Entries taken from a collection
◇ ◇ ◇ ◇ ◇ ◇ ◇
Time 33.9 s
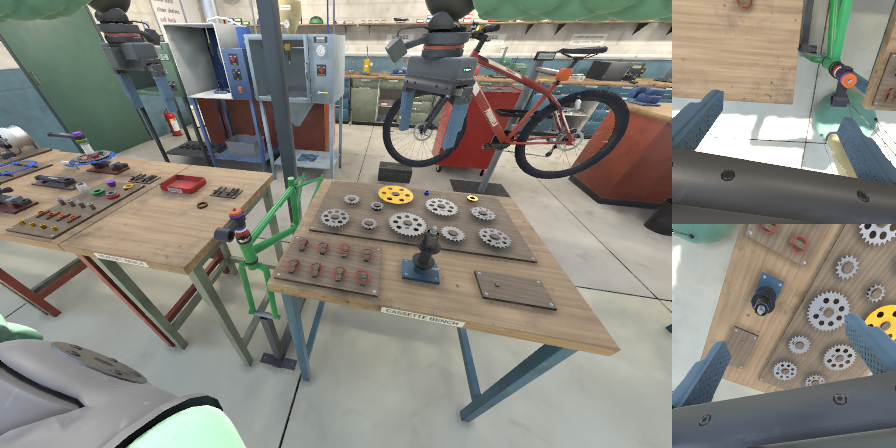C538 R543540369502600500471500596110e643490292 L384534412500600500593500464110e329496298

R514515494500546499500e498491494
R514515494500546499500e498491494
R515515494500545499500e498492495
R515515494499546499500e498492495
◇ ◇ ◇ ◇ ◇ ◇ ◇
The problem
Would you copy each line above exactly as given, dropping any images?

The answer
Time 33.9 s
C538 R543540369502600500471500596110e643490292 L384534412500600500593500464110e329496298

R514515494500546499500e498491494
R514515494500546499500e498491494
R515515494500545499500e498492495
R515515494499546499500e498492495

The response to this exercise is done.